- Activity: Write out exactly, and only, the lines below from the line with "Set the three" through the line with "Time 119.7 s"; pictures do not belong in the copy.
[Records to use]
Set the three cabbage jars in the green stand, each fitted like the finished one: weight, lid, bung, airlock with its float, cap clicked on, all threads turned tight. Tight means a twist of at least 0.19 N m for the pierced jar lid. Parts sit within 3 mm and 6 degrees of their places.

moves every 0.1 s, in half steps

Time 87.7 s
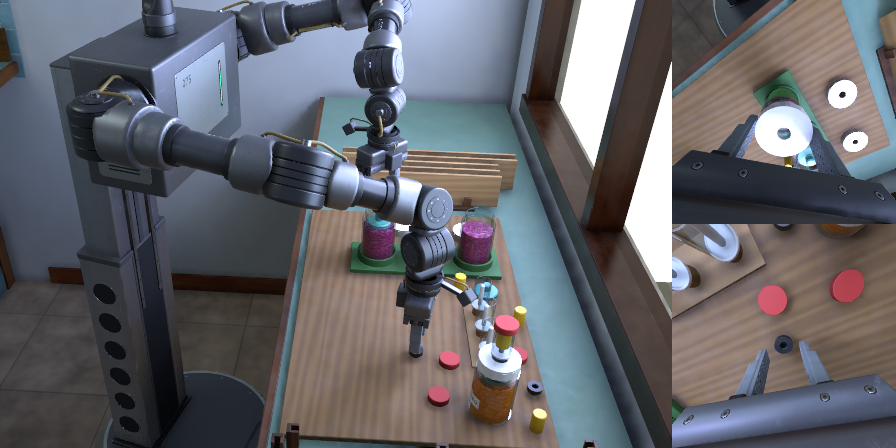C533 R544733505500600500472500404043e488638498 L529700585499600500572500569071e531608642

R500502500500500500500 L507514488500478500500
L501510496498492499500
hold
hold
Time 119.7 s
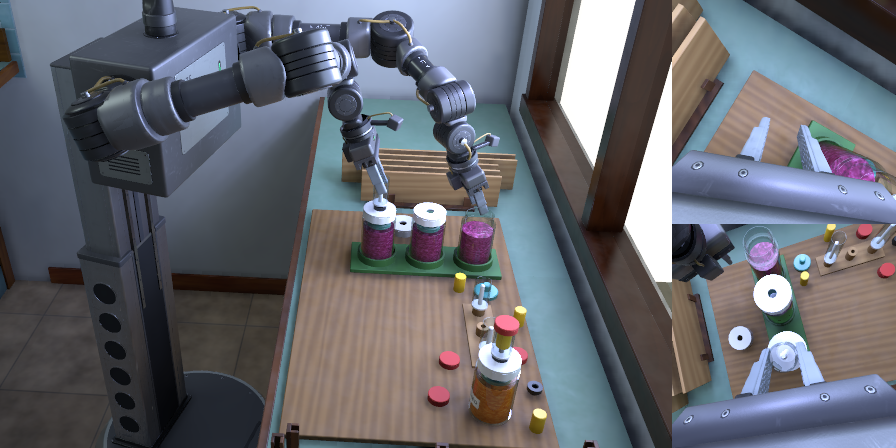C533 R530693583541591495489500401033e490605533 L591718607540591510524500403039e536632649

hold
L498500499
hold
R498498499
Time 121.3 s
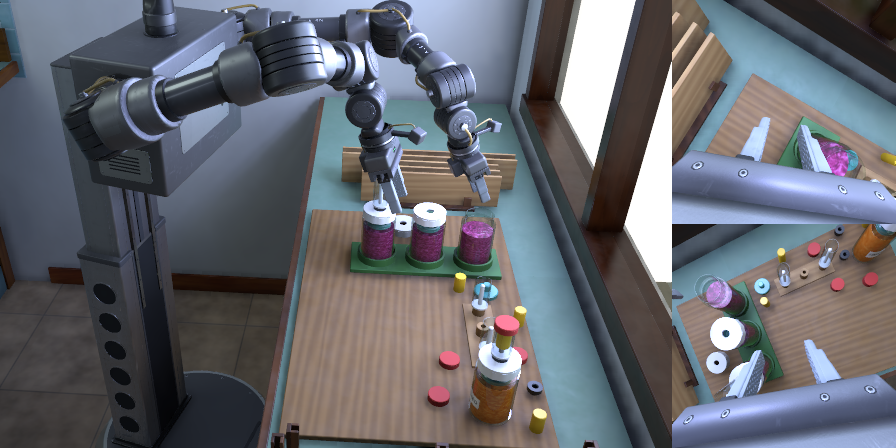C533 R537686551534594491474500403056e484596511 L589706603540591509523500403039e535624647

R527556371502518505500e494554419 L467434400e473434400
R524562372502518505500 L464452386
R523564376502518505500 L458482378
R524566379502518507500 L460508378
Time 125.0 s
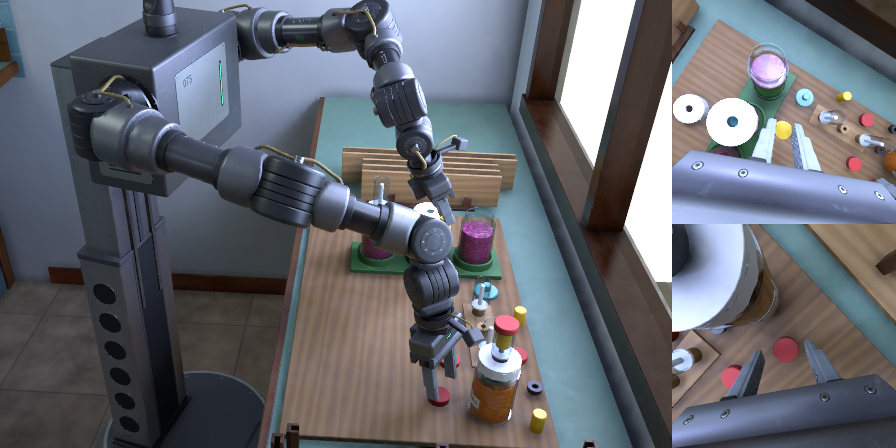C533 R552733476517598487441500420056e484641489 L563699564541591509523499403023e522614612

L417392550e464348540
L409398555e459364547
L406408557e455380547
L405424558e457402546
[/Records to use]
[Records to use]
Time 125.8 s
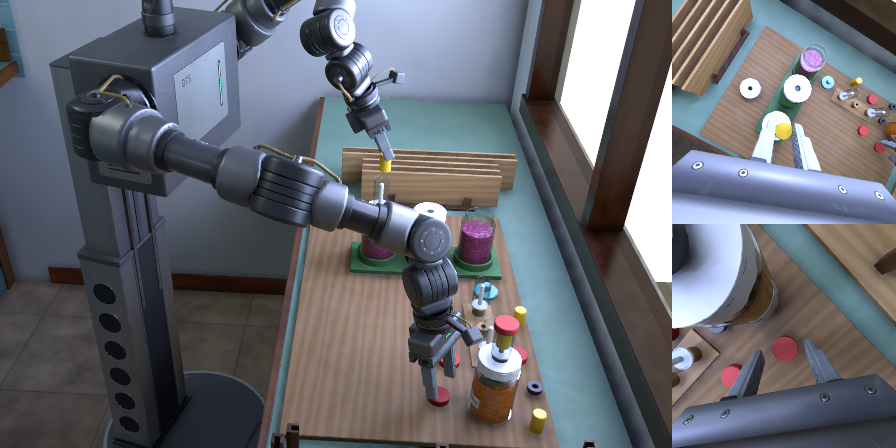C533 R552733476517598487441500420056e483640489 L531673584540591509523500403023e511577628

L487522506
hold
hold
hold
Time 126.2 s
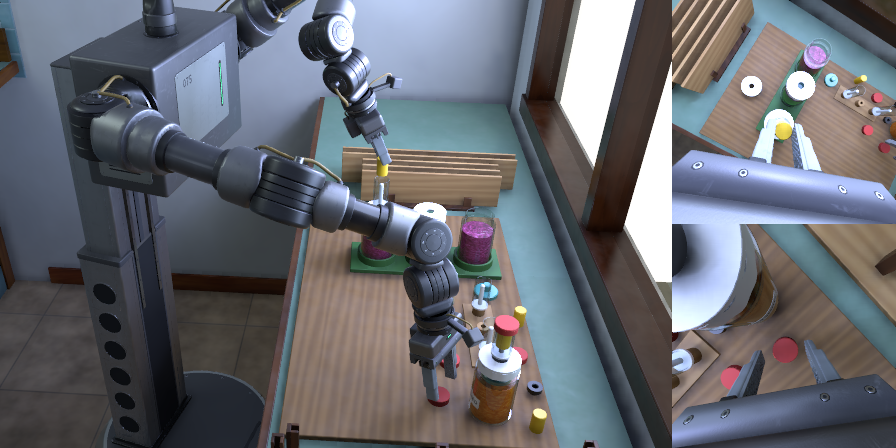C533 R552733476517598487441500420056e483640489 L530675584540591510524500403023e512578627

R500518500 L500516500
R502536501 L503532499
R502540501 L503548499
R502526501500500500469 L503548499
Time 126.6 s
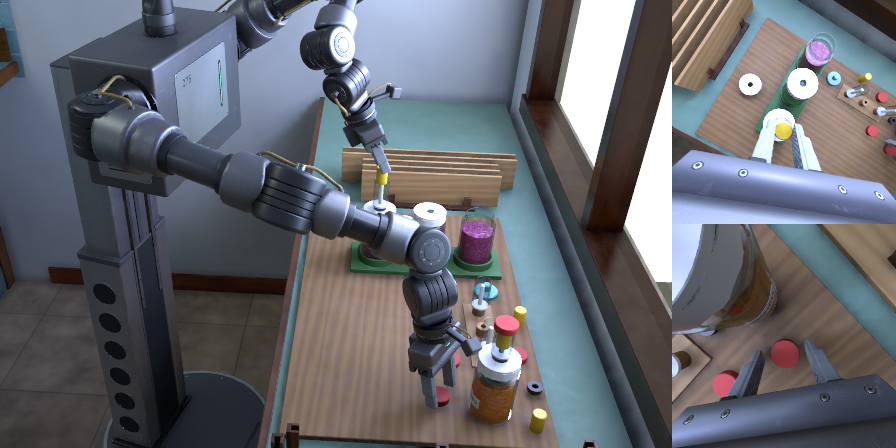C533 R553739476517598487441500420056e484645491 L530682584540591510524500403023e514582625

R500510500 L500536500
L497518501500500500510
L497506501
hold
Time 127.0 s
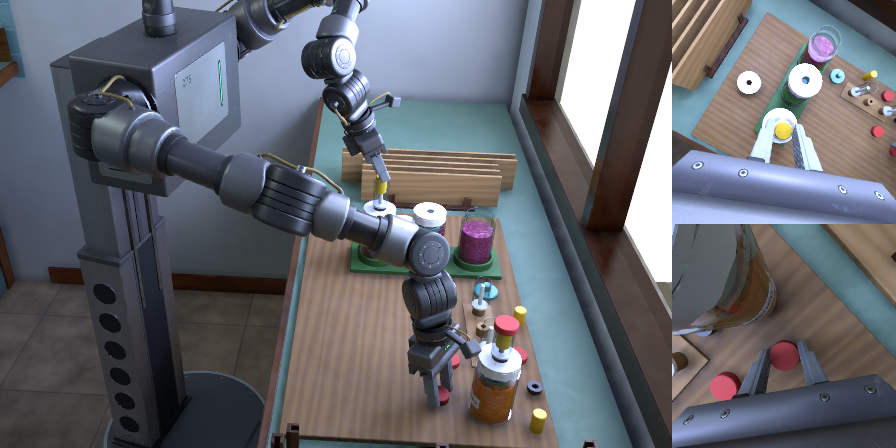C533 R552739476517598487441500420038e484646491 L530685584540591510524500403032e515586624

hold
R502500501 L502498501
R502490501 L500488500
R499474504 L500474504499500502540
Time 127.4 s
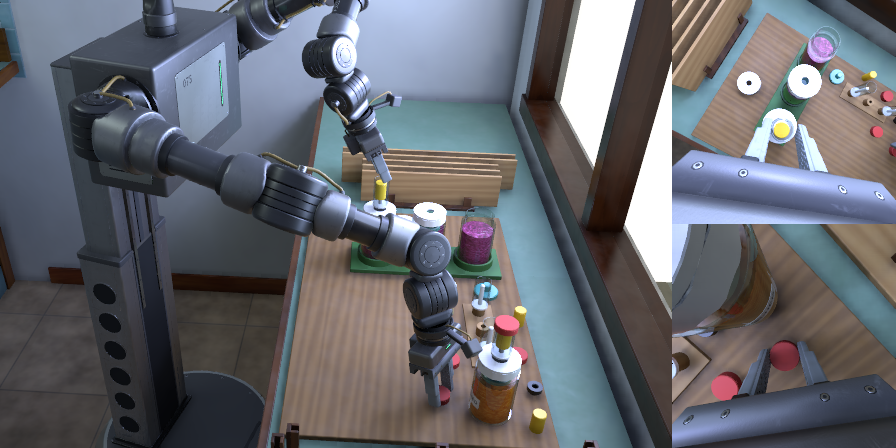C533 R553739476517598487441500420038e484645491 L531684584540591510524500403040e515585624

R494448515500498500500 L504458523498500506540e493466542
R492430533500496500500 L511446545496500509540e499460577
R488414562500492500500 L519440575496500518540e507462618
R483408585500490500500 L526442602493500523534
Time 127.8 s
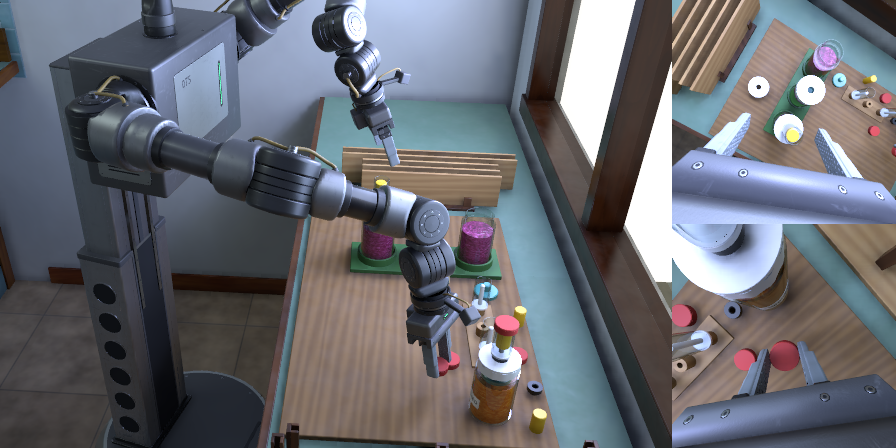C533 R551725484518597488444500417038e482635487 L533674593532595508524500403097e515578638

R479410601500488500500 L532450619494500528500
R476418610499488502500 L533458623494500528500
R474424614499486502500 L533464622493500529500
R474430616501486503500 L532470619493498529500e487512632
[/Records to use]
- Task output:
Set the three cabbage jars in the green stand, each fitted like the finished one: weight, lid, bung, airlock with its float, cap clicked on, all threads turned tight. Tight means a twist of at least 0.19 N m for the pierced jar lid. Parts sit within 3 mm and 6 degrees of their places.

moves every 0.1 s, in half steps

Time 87.7 s
C533 R544733505500600500472500404043e488638498 L529700585499600500572500569071e531608642

R500502500500500500500 L507514488500478500500
L501510496498492499500
hold
hold
Time 119.7 s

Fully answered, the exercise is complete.